Eröffnet wird das Festival am Dienstag, 15. März, um 15 Uhr vom Goethe-Gymnasium mit dem Stück "haeppihaens_wie es euch gefällt" zum Thema Selbstdarstellung im Netz. Haens ist glücklich - glaubt er zumindest. Was ihn glücklich macht, sind Unmengen von Likes auf Facebook. Die sind ihm so wichtig, dass er jede private Information dort mitteilen muss und dabei sein wirkliches Leben vergisst. Was ist Wirklichkeit, was Fiktion? Die Grenzen verschwimmen und mit ihnen irgendwie auch Haens.

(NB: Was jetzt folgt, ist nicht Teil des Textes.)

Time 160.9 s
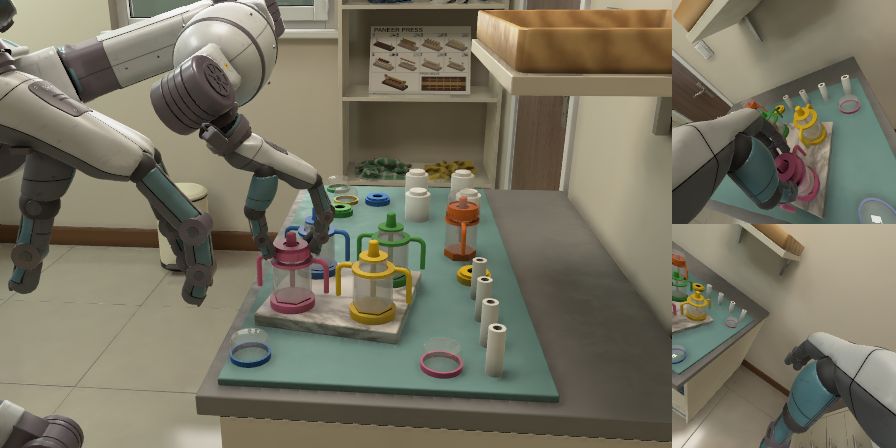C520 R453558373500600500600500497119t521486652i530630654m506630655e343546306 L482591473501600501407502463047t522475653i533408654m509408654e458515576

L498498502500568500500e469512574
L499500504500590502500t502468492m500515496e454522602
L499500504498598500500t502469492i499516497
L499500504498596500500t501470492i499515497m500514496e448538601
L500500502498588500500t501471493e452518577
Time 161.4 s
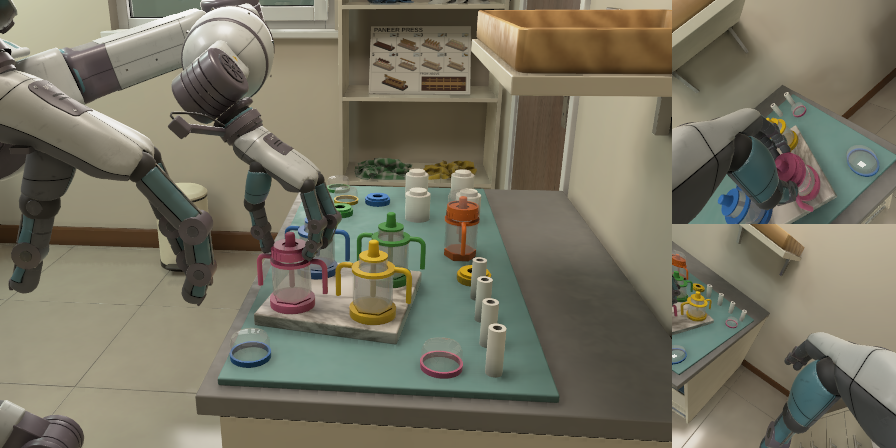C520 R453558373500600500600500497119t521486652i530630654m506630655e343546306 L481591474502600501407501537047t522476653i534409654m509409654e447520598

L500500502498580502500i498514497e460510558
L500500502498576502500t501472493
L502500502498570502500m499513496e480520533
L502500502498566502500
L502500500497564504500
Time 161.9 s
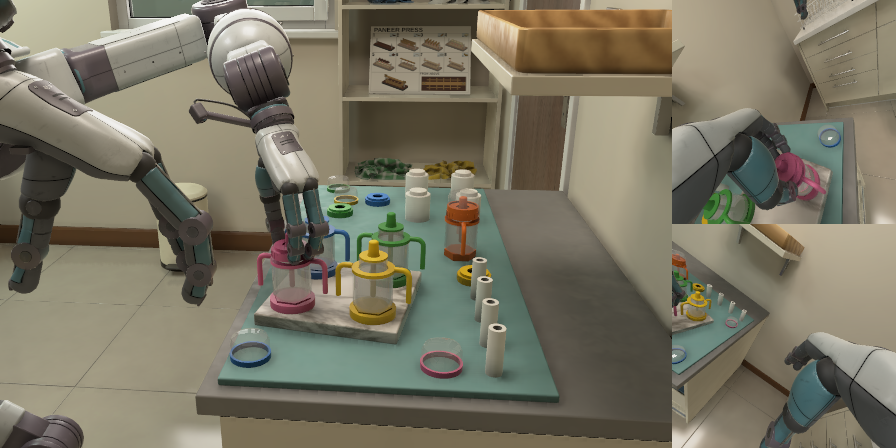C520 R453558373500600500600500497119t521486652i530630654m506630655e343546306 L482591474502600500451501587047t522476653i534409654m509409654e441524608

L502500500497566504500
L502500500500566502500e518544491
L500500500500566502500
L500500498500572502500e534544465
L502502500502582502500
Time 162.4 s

"Click & Play" heißt ein Kooperationsprojekt der Gemeinschaftshauptschule St. Benedikt, der Jugendfreizeiteinrichtung Zitty und des FFT. Darin beschäftigt man sich mit den Zusammenhängen von Bewegung und Geräusch, Tanz und Rhythmus. Mit 100 weißen Plastikeimern entwickeln die Hauptschüler eine musikalische Tanzperformance, bei der sie komplett auf Musik aus der Dose verzichten. Zu sehen ist das Stück am Dienstag um 18 Uhr.

Am Mittwoch, 16. März, zeigen Schüler der Carl-Sonnenschein-Grundschule um 16.30 Uhr "Ups, da war doch was!?". Das Stück, das auf einem Dachboden spielt, haben sie von der Idee bis zur Ausführung gemeinsam gestaltet. Darin geht es um Angst, Mut und Übermut. Denn mutig sein ist gar nicht so einfach. Manchmal ist es leichter zusammen mutig zu sein. Oder ist es mutiger, etwas nicht zu tun?

In "Erebos", einer Collage aus Schauspiel und Film, setzen sich wiederum die Schüler des Theodor-Fliedner-Gymnasiums mit den Grenzen zwischen realem Schulleben und fiktiver Computerspielwelt auseinander. Auf Grundlage des gleichnamigen Romans "Erebos" von Ursula Poznanski zeigt die Inszenierung eine Vermischung der realen Identitäten der Schüler und ihrer Identitäten als Computerspieler. Zu sehen ist die Inszenierung am Mittwoch um 18.15 Uhr.

"Fortuna ist eine Frau" lautet der Name der Produktion der Anne-Frank-Realschule, die am Donnerstag, 17. März, um 16.30 Uhr inszeniert wird. Die Schüler räumen darin mit den Klischees und Vorurteilen gegenüber Frauenfußball auf.

In selbst erfundenen Szenen und mit viel Bewegung wird die Geschichte von elf fußballbegeisterten jungen Frauen erzählt. Die Schüler gründen gegen alle Widerstände im eigenen Lager und von außen ein eigenes Team und wollen erfolgreich spielen.